<オープン戦:日本ハム1-9DeNA>◇16日◇札幌ドーム
開幕投手に内定しているDeNA石田が、オープン戦初先発し6回を“幸運の1失点”で抑えた。序盤は直球で押し込み、3回以降はチェンジアップとフォークボールの変化球で凡打を積み重ね、3安打の好投。86球を振り返り「球の質は徐々に上がっているけど、まだ自分が思っているものとは違うかな」と、手応えをつかみながら満足はしなかった。
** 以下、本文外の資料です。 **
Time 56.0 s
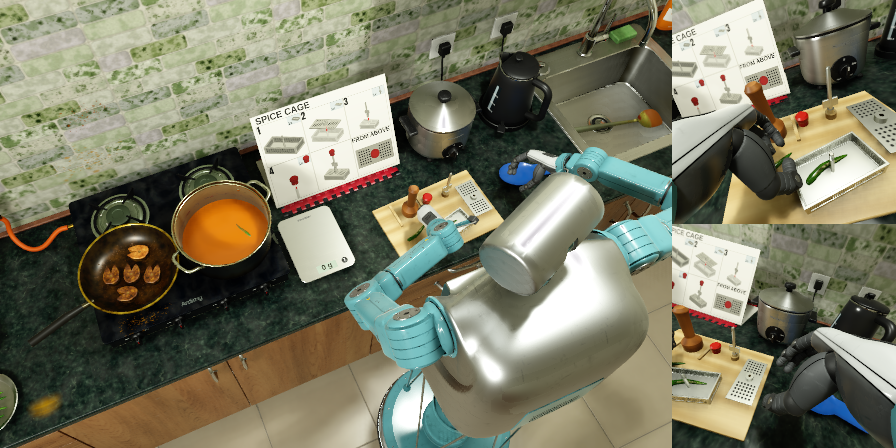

無失点ではなく「1失点」が、チームに幸運をもたらす。DeNAでは最近10年、開幕投手がオープン戦初先発で1失点した年(11、13年)は、開幕戦でチームが勝っている。順調に調整ができている一方で、この1失点が反省材料になる。だから石田も5回に四球と暴投からピンチを広げ、与えた1失点を「あれは防げた点。失点をしていい流れを相手に与えてはいけない。そういう失点を減らしたい」と気を引き締めた。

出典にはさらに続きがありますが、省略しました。